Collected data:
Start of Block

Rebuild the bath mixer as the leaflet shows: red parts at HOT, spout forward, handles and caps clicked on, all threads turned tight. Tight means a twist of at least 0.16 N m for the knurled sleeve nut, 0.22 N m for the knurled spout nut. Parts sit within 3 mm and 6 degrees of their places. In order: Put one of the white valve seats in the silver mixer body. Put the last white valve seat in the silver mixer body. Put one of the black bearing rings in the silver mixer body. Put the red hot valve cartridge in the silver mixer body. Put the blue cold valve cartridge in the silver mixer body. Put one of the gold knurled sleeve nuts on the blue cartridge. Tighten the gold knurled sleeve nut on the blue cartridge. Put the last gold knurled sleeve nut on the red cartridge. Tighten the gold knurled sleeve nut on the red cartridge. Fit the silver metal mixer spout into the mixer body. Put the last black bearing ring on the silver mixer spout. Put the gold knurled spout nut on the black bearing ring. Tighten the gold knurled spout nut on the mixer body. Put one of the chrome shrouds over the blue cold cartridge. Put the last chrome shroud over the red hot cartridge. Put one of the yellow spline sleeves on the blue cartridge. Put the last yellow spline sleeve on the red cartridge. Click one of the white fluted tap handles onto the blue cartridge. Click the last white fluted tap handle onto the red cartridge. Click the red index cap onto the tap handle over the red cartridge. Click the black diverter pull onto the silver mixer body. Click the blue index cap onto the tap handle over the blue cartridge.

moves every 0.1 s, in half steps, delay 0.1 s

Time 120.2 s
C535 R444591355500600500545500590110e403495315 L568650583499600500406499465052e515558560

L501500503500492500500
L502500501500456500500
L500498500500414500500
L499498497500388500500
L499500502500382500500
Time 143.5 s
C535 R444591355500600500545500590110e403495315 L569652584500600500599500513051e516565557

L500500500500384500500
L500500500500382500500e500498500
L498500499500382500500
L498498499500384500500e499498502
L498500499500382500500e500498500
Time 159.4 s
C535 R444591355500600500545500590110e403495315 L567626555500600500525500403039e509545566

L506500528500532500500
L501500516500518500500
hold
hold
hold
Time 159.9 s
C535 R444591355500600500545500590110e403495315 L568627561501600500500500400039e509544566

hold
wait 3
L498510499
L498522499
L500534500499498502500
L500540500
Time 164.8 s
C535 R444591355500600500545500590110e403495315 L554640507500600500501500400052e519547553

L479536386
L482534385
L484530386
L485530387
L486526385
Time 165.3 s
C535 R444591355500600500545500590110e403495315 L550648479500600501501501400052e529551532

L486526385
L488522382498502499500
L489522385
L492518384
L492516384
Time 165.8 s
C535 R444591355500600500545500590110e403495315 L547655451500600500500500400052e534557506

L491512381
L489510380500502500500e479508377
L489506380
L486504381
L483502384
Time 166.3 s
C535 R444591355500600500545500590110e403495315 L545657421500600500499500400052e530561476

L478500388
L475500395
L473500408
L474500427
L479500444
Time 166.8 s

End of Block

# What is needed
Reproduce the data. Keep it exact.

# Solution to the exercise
Rebuild the bath mixer as the leaflet shows: red parts at HOT, spout forward, handles and caps clicked on, all threads turned tight. Tight means a twist of at least 0.16 N m for the knurled sleeve nut, 0.22 N m for the knurled spout nut. Parts sit within 3 mm and 6 degrees of their places. In order: Put one of the white valve seats in the silver mixer body. Put the last white valve seat in the silver mixer body. Put one of the black bearing rings in the silver mixer body. Put the red hot valve cartridge in the silver mixer body. Put the blue cold valve cartridge in the silver mixer body. Put one of the gold knurled sleeve nuts on the blue cartridge. Tighten the gold knurled sleeve nut on the blue cartridge. Put the last gold knurled sleeve nut on the red cartridge. Tighten the gold knurled sleeve nut on the red cartridge. Fit the silver metal mixer spout into the mixer body. Put the last black bearing ring on the silver mixer spout. Put the gold knurled spout nut on the black bearing ring. Tighten the gold knurled spout nut on the mixer body. Put one of the chrome shrouds over the blue cold cartridge. Put the last chrome shroud over the red hot cartridge. Put one of the yellow spline sleeves on the blue cartridge. Put the last yellow spline sleeve on the red cartridge. Click one of the white fluted tap handles onto the blue cartridge. Click the last white fluted tap handle onto the red cartridge. Click the red index cap onto the tap handle over the red cartridge. Click the black diverter pull onto the silver mixer body. Click the blue index cap onto the tap handle over the blue cartridge.

moves every 0.1 s, in half steps, delay 0.1 s

Time 120.2 s
C535 R444591355500600500545500590110e403495315 L568650583499600500406499465052e515558560

L501500503500492500500
L502500501500456500500
L500498500500414500500
L499498497500388500500
L499500502500382500500
Time 143.5 s
C535 R444591355500600500545500590110e403495315 L569652584500600500599500513051e516565557

L500500500500384500500
L500500500500382500500e500498500
L498500499500382500500
L498498499500384500500e499498502
L498500499500382500500e500498500
Time 159.4 s
C535 R444591355500600500545500590110e403495315 L567626555500600500525500403039e509545566

L506500528500532500500
L501500516500518500500
hold
hold
hold
Time 159.9 s
C535 R444591355500600500545500590110e403495315 L568627561501600500500500400039e509544566

hold
wait 3
L498510499
L498522499
L500534500499498502500
L500540500
Time 164.8 s
C535 R444591355500600500545500590110e403495315 L554640507500600500501500400052e519547553

L479536386
L482534385
L484530386
L485530387
L486526385
Time 165.3 s
C535 R444591355500600500545500590110e403495315 L550648479500600501501501400052e529551532

L486526385
L488522382498502499500
L489522385
L492518384
L492516384
Time 165.8 s
C535 R444591355500600500545500590110e403495315 L547655451500600500500500400052e534557506

L491512381
L489510380500502500500e479508377
L489506380
L486504381
L483502384
Time 166.3 s
C535 R444591355500600500545500590110e403495315 L545657421500600500499500400052e530561476

L478500388
L475500395
L473500408
L474500427
L479500444
Time 166.8 s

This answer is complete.